Publicviral.com Banyuglugur, Situbondo — Jumat, 7 November 2025 — Di bawah teriknya matahari pesisir utara Situbondo, tepatnya di Dusun Karangmalang, Gang Rajawali, Desa Kalianget, Kecamatan Banyuglugur, hamparan tambak yang tampak tenang ternyata menyimpan kisah panjang tentang konflik dan ketidakpastian. Sudah lebih dari enam tahun, warga setempat hidup dalam bayang-bayang sengketa lahan dengan pihak perusahaan yang mengklaim sebagian wilayah tambak sebagai miliknya.
Awal mula persoalan ini mencuat sekitar tahun 2018. Kala itu, pihak yang mengatasnamakan perusahaan mendatangi lahan tambak dan mengaku memiliki surat kepemilikan atas area yang sejak puluhan tahun dikelola oleh warga. Sejak saat itu, hubungan antara masyarakat dan pihak perusahaan tak pernah benar-benar damai. Persoalan yang semula tampak sederhana kini menjelma menjadi konflik sosial yang menyentuh aspek ekonomi, rasa keadilan, hingga harga diri masyarakat pesisir.
“Masalahnya dari dulu tidak pernah selesai. Kadang adem, kadang panas lagi,” ujar seorang warga yang enggan disebut namanya. Ia menuturkan bahwa tambak yang selama ini menjadi sumber penghidupan kini justru menjadi sumber keresahan. Aktivitas warga di area tambak pun mulai berkurang karena kekhawatiran akan konflik susulan.
Ketegangan terbaru terjadi pada 30 Oktober 2025, ketika sejumlah orang yang diduga sebagai utusan perusahaan datang dan mengeluarkan alat-alat milik warga dari tempat penjagaan tanpa izin. Tindakan itu memicu perdebatan sengit di lokasi dan nyaris berujung bentrokan fisik.
“Untung tidak sampai ada yang terluka,” tutur warga lain. “Tapi kalau terus begini, kami khawatir bisa lebih parah. Pemerintah harusnya segera turun tangan.”
Bagi masyarakat Karangmalang, tambak bukan sekadar lahan produksi garam atau ikan. Ia adalah simbol warisan dan ikatan sejarah antara warga dengan tanah leluhur.

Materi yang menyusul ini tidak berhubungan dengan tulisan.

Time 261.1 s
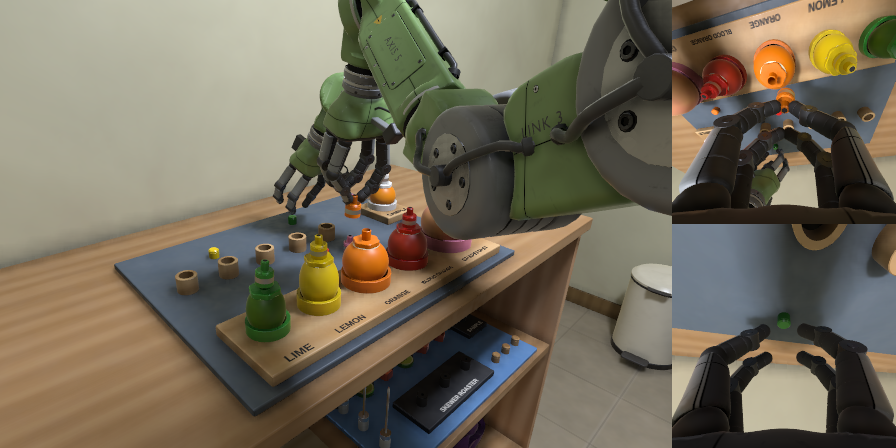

Karena itu, sengketa ini bagi mereka bukan hanya persoalan materi, melainkan pertaruhan terhadap eksistensi dan martabat.

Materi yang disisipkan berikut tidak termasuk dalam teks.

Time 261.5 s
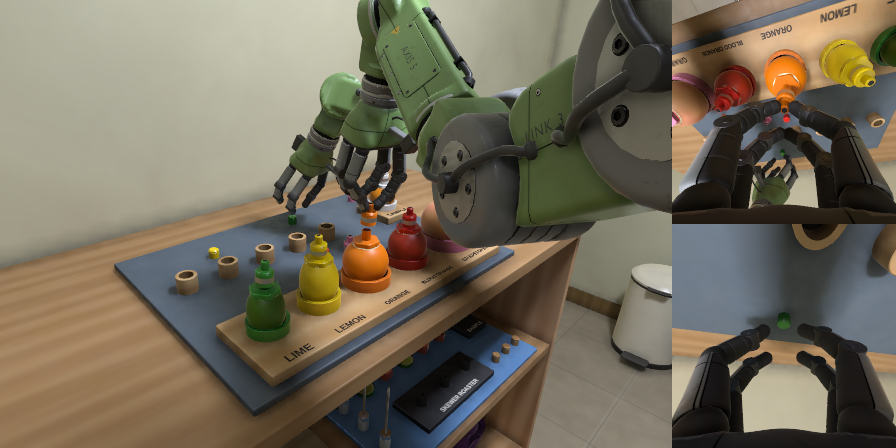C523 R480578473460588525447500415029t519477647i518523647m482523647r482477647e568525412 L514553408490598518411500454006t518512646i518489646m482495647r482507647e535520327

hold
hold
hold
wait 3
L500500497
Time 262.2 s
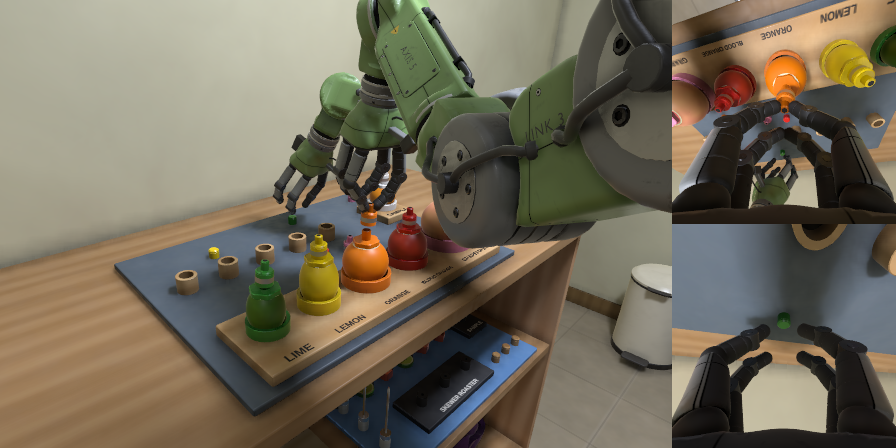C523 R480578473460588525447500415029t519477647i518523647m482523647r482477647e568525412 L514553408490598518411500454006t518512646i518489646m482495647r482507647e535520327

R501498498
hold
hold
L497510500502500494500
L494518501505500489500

“Kami tidak menolak hukum,” lanjut seorang warga senior. “Kami hanya ingin bukti yang jelas. Kalau memang tanah ini milik perusahaan, mana dasarnya? Jangan hanya saling klaim tanpa kejelasan.”
Namun hingga kini, penyelesaian tak kunjung terlihat. Warga merasa seperti dibiarkan hidup dalam ketidakpastian. Mereka menilai pemerintah daerah maupun instansi terkait terkesan lamban dan pasif. Tidak ada upaya nyata yang bisa menenangkan situasi atau memberikan kepastian hukum.
Sudah enam tahun lamanya sengketa ini berjalan, dan masyarakat Karangmalang mulai kehilangan harapan. Mereka berharap agar Pemerintah Kabupaten Situbondo maupun pihak provinsi turun langsung untuk memediasi kedua belah pihak. “Kami butuh negara hadir, bukan hanya janji,” ungkap salah satu tokoh warga dengan nada penuh harap.
Sengketa lahan di Karangmalang hanyalah satu dari banyak kisah serupa yang terjadi di pelosok negeri. Kisah tentang warga kecil yang berjuang mempertahankan hak atas tanah yang mereka garap sejak lama, di tengah sistem hukum yang kerap lamban menegakkan keadilan.

Kini, tambak-tambak di Karangmalang yang dahulu menjadi sumber kehidupan, justru berubah menjadi simbol luka lama yang belum sembuh. Warga menanti titik terang yang entah kapan datang, berharap keadilan tidak selamanya sekadar wacana di atas kertas.